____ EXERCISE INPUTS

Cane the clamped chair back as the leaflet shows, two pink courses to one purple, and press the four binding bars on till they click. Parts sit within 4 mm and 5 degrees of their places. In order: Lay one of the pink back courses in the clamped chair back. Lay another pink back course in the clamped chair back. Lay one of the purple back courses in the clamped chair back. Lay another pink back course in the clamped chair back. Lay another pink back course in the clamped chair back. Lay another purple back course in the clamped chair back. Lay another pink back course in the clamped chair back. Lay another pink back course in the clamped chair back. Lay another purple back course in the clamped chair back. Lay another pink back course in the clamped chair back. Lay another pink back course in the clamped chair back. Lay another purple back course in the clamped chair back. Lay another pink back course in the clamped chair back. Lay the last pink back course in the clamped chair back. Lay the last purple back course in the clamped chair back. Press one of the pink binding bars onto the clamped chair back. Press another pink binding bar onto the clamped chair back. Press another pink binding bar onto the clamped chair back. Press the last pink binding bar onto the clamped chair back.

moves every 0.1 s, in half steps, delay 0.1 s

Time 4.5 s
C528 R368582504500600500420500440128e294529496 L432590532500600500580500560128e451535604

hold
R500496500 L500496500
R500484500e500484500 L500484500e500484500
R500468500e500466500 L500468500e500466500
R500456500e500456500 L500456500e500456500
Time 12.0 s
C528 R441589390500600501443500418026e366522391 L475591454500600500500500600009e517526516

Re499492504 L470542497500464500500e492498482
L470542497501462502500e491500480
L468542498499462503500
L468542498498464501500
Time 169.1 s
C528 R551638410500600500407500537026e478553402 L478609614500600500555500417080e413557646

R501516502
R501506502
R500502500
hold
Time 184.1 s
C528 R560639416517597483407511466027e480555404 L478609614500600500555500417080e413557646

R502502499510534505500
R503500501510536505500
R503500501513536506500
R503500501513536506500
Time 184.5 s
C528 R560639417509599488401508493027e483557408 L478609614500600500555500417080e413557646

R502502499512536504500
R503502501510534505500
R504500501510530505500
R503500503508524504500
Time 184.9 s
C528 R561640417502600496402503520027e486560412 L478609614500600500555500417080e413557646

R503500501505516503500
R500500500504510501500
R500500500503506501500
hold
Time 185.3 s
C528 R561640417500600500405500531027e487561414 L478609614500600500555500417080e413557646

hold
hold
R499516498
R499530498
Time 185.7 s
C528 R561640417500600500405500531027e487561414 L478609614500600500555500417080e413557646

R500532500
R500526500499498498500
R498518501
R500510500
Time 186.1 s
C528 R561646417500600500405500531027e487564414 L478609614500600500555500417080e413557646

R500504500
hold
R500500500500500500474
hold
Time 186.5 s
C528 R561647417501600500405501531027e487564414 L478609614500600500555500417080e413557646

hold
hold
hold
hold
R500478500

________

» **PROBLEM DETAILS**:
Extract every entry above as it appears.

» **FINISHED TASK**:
Cane the clamped chair back as the leaflet shows, two pink courses to one purple, and press the four binding bars on till they click. Parts sit within 4 mm and 5 degrees of their places. In order: Lay one of the pink back courses in the clamped chair back. Lay another pink back course in the clamped chair back. Lay one of the purple back courses in the clamped chair back. Lay another pink back course in the clamped chair back. Lay another pink back course in the clamped chair back. Lay another purple back course in the clamped chair back. Lay another pink back course in the clamped chair back. Lay another pink back course in the clamped chair back. Lay another purple back course in the clamped chair back. Lay another pink back course in the clamped chair back. Lay another pink back course in the clamped chair back. Lay another purple back course in the clamped chair back. Lay another pink back course in the clamped chair back. Lay the last pink back course in the clamped chair back. Lay the last purple back course in the clamped chair back. Press one of the pink binding bars onto the clamped chair back. Press another pink binding bar onto the clamped chair back. Press another pink binding bar onto the clamped chair back. Press the last pink binding bar onto the clamped chair back.

moves every 0.1 s, in half steps, delay 0.1 s

Time 4.5 s
C528 R368582504500600500420500440128e294529496 L432590532500600500580500560128e451535604

hold
R500496500 L500496500
R500484500e500484500 L500484500e500484500
R500468500e500466500 L500468500e500466500
R500456500e500456500 L500456500e500456500
Time 12.0 s
C528 R441589390500600501443500418026e366522391 L475591454500600500500500600009e517526516

Re499492504 L470542497500464500500e492498482
L470542497501462502500e491500480
L468542498499462503500
L468542498498464501500
Time 169.1 s
C528 R551638410500600500407500537026e478553402 L478609614500600500555500417080e413557646

R501516502
R501506502
R500502500
hold
Time 184.1 s
C528 R560639416517597483407511466027e480555404 L478609614500600500555500417080e413557646

R502502499510534505500
R503500501510536505500
R503500501513536506500
R503500501513536506500
Time 184.5 s
C528 R560639417509599488401508493027e483557408 L478609614500600500555500417080e413557646

R502502499512536504500
R503502501510534505500
R504500501510530505500
R503500503508524504500
Time 184.9 s
C528 R561640417502600496402503520027e486560412 L478609614500600500555500417080e413557646

R503500501505516503500
R500500500504510501500
R500500500503506501500
hold
Time 185.3 s
C528 R561640417500600500405500531027e487561414 L478609614500600500555500417080e413557646

hold
hold
R499516498
R499530498
Time 185.7 s
C528 R561640417500600500405500531027e487561414 L478609614500600500555500417080e413557646

R500532500
R500526500499498498500
R498518501
R500510500
Time 186.1 s
C528 R561646417500600500405500531027e487564414 L478609614500600500555500417080e413557646

R500504500
hold
R500500500500500500474
hold
Time 186.5 s
C528 R561647417501600500405501531027e487564414 L478609614500600500555500417080e413557646

hold
hold
hold
hold
R500478500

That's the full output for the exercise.